Pero de vez en cuando se le escapan frases como: «Oh Dios,
admitiendo que exista, pues de Él solo sé de oídas...», que
desataban tempestades en la platea. Y cuando en Hipólito pone
en boca de su héroe: «Sí, mi lengua ha jurado, pero mi ánimo ha
permanecido libre», los atenienses, que estaban
acostumbradísimos al perjurio, pero que no admitían oírselo decir,
querían lincharle; y el autor tuvo que presentarse en persona para
calmarlos diciendo que tuviesen la paciencia de aguantar: Hipólito
sería castigado por aquellas sacrílegas palabras.

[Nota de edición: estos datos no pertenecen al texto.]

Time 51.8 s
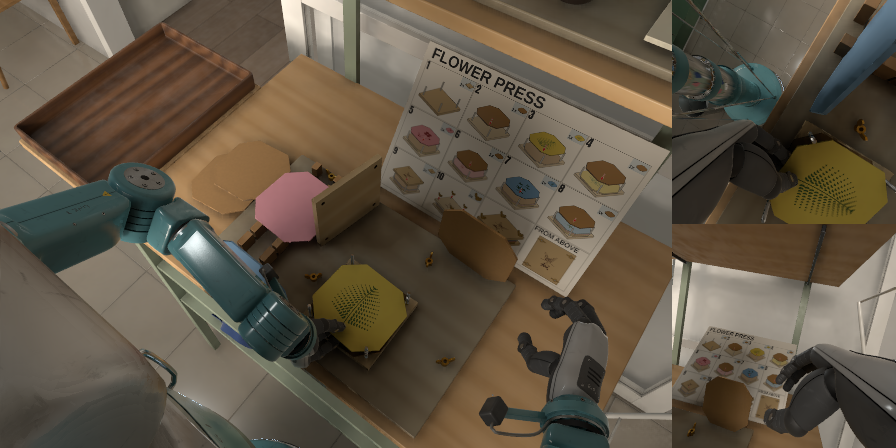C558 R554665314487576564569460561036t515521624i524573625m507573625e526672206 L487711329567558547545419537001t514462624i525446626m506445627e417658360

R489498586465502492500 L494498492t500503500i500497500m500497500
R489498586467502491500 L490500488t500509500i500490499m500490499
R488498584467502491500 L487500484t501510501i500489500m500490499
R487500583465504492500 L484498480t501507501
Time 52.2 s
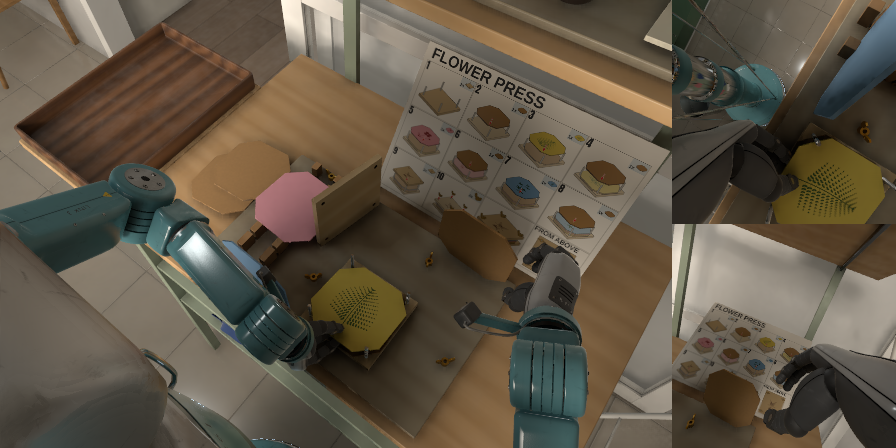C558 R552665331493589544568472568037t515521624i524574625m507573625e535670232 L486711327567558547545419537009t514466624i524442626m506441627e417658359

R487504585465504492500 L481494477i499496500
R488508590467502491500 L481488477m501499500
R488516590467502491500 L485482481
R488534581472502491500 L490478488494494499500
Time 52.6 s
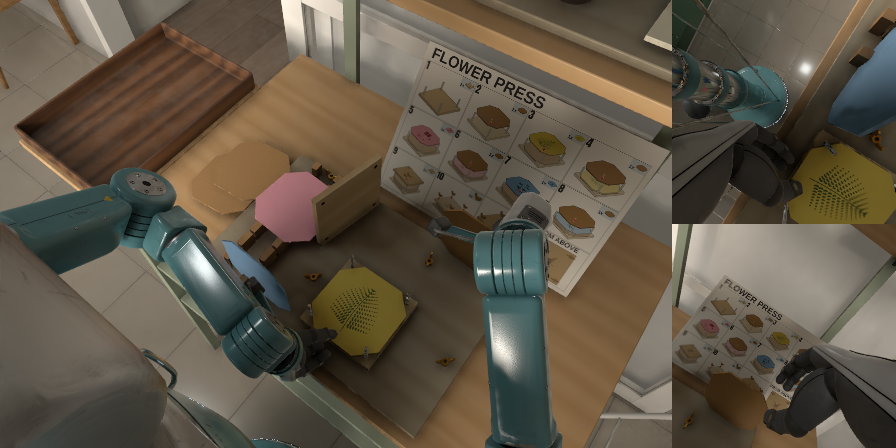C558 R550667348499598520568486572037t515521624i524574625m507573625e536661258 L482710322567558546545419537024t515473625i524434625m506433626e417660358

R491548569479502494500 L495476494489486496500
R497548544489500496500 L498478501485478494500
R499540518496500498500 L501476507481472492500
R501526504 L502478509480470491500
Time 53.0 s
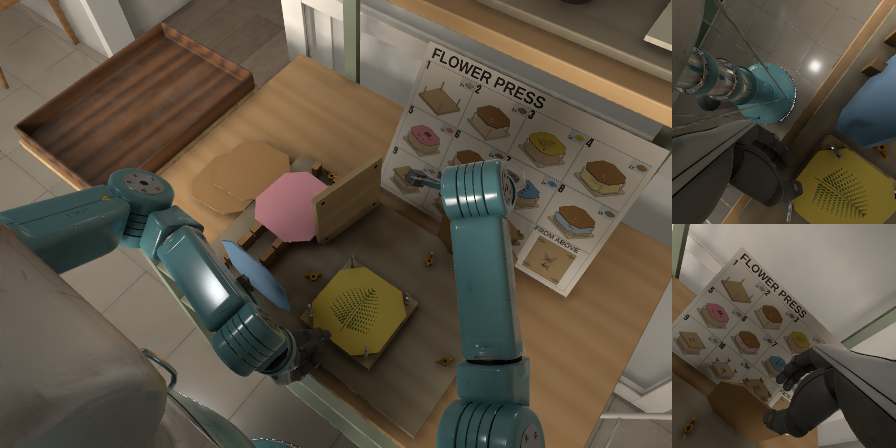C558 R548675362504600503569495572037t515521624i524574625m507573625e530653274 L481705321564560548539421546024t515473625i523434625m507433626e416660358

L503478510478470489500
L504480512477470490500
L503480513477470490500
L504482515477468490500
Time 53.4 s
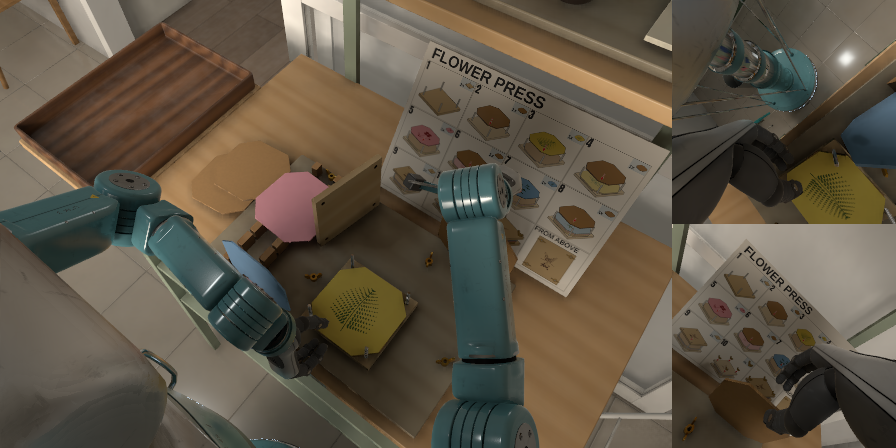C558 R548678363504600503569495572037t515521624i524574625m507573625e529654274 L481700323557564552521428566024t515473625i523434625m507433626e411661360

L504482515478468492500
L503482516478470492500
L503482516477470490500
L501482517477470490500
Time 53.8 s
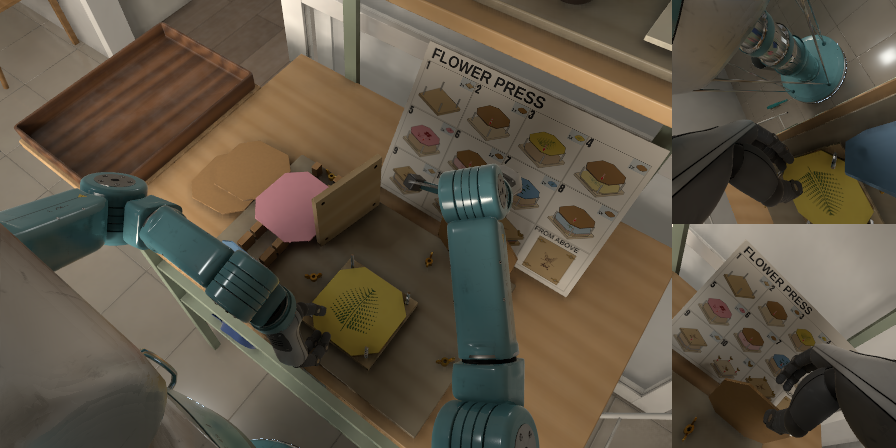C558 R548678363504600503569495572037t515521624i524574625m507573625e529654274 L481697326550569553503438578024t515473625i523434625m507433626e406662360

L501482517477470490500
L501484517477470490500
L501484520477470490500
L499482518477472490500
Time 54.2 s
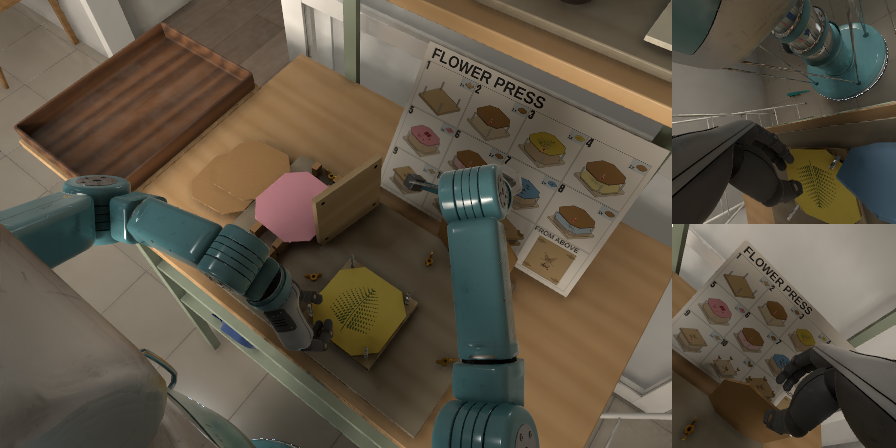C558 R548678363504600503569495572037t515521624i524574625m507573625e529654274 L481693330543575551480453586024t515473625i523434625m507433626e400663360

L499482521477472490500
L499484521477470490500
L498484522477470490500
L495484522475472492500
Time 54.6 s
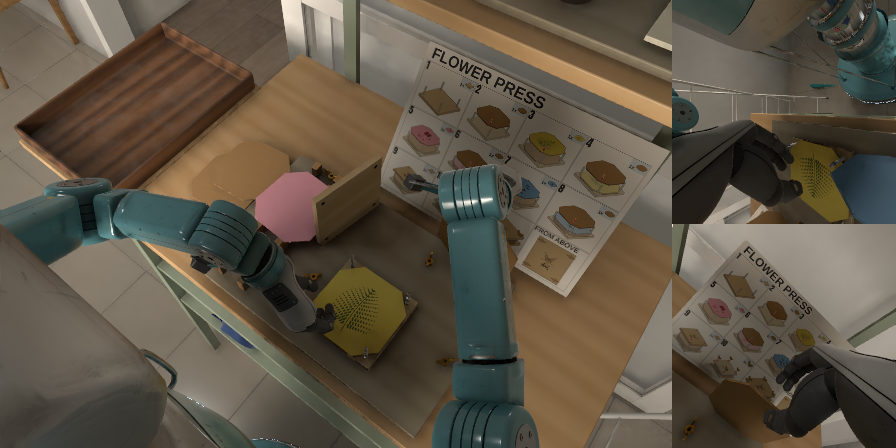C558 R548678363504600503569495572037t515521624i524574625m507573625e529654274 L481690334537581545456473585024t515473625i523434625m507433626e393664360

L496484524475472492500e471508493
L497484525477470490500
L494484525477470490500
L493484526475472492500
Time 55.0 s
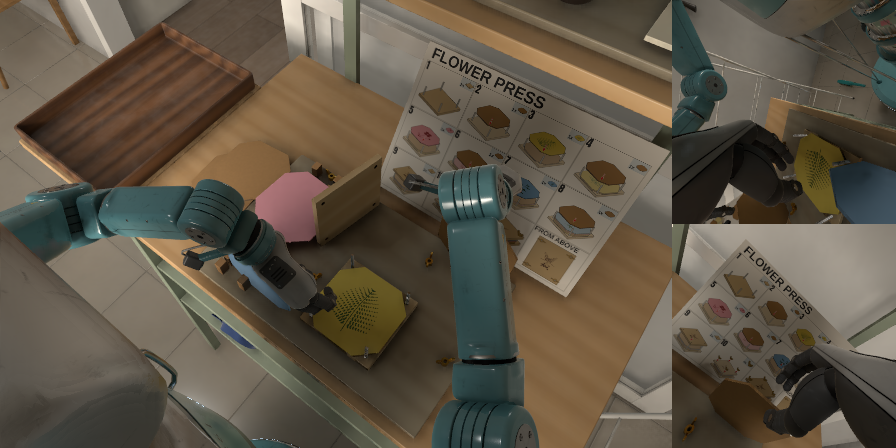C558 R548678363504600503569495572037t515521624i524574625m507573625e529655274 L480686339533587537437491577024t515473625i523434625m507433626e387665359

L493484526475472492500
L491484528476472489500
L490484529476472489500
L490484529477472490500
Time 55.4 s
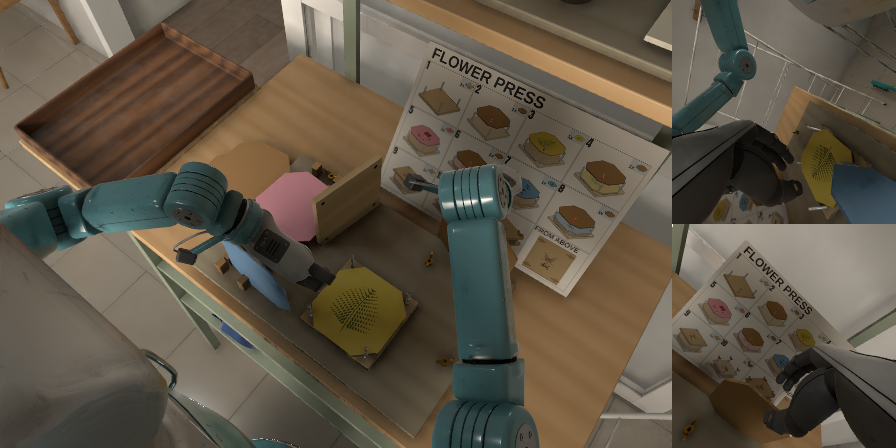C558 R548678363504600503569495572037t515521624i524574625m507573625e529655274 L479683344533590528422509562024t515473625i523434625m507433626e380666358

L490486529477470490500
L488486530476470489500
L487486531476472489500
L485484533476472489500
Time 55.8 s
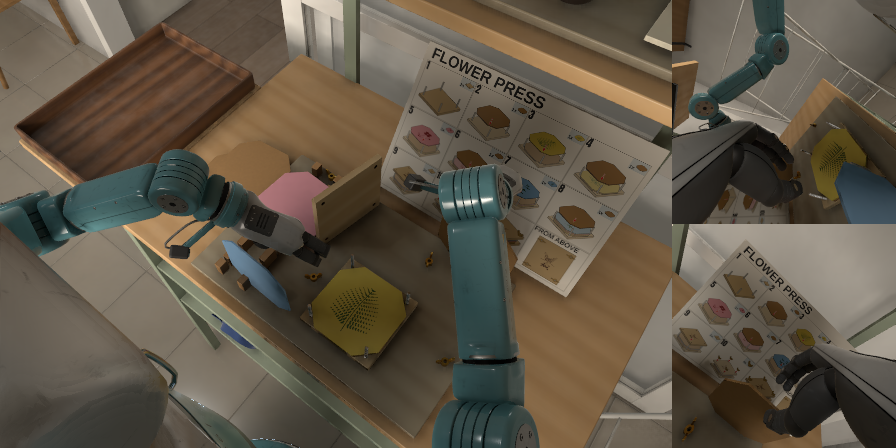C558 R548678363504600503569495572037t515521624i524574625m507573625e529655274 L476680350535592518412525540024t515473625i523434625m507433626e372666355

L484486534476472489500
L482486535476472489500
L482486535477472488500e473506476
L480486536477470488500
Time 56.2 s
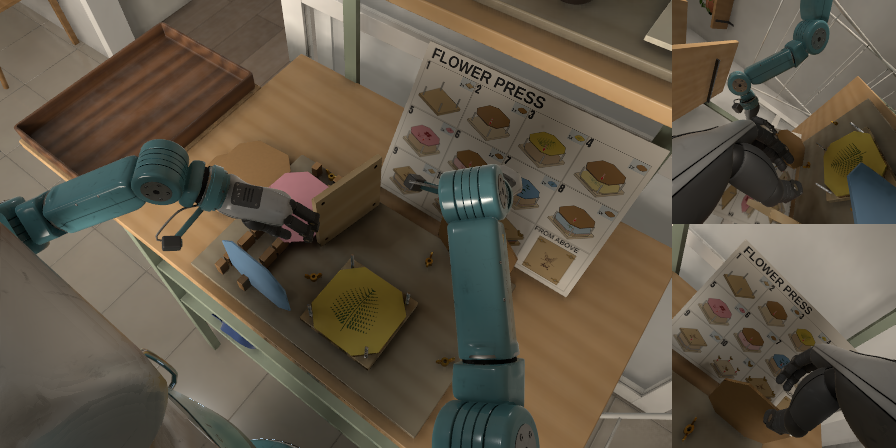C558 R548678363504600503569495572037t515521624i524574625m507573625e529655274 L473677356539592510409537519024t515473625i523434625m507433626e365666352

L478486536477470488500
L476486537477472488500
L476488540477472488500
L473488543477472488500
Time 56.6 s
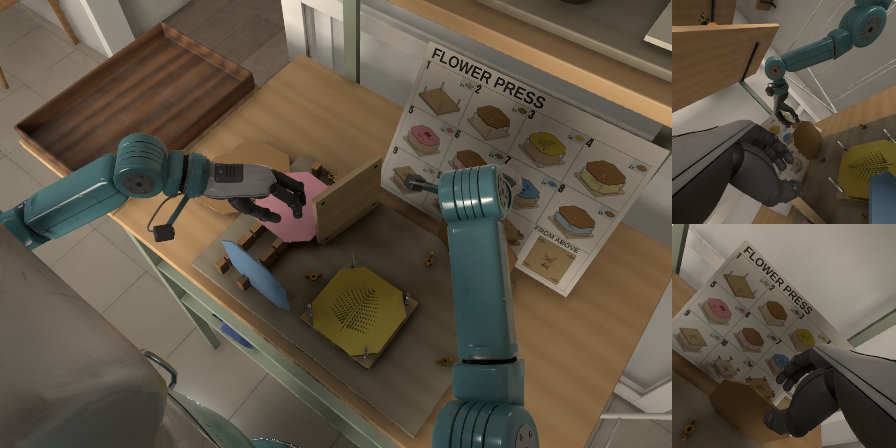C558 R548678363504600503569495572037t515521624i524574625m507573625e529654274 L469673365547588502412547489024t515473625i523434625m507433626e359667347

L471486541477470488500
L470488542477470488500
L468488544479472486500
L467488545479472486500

En el Louvre hay un busto de Eurípides que le muestra barbudo, grave
y melancólico y que corresponde a la descripción que han dejado sus
amigos. Éstos le pintan como un hombre taciturno y más bien
misántropo, gran devorador de libros, de los que era uno de los
raros coleccionistas.
Su polémica modernista le había acarreado hostilidad de los bien
pensantes. Los conservadores y odiaban y Aristófanes le tomó
directamente como blanco en tres de sus comedias satíricas. Índice
de la gran civilización de Atenas es, sin embargo, el hecho de que
cuando Eurípides y Aristófanes se encontraban en el
ágora o en e café, se comportaban como los mejores amigos del
mundo. Solamente cinco veces los jurados se atrevieron otorgarle el
primer premio. En cuando a los espectadores se indignaban o fingían
indignarse. Pero en sus «estrenos no se encontraba un asiento ni
pagándolo con oro.
En 410 le procesaron por impiedad e inmoralidad entre los testigos
de la acusación figuraba también su mujer, que no le perdonaba,
dijo, el pacifismo en el momento que Atenas estaba empeñada en una
lucha a vida o muerte contra Esparta. Entre los documentos de la
acusación fu exhibido el discurso de su Hipólito. El imputado
fue absuelto. Mas la acogida que inmediatamente después el público
hizo a su drama, Las mujeres troyanas, le hizo comprender que
en adelante sería un extranjero en su patria Por invitación de
Arquelao se trasladó a Pella, capital de Macedonia. Y allí murió
despedazado, contaron los griegos, por los perros, vengadores de los
dioses ofendidos.
Sócrates había dicho que para un drama de Eurípides no le molestaba
ir a pie hasta El Pireo, lo cual, para un perezoso de su calaña,
significaba un gran sacrificio. Y Plutarco cuenta que cuando los
siracusanos hicieron prisionero a todo el cuerpo expedicionario
ateniense, devolvieron vida y libertad a los soldados que sabían
recitar alguna escena de Eurípides.
Según Goethe, ni siquiera Shakespeare le iguala. Ciertamente, él fue
el primer dramaturgo «de ideas» que ha tenido el mundo y quien llevó
a la escena, en términos de tragedia, el gran conflicto de aquél y
de todos los tiempos: el conflicto entre el dogma y el libre examen.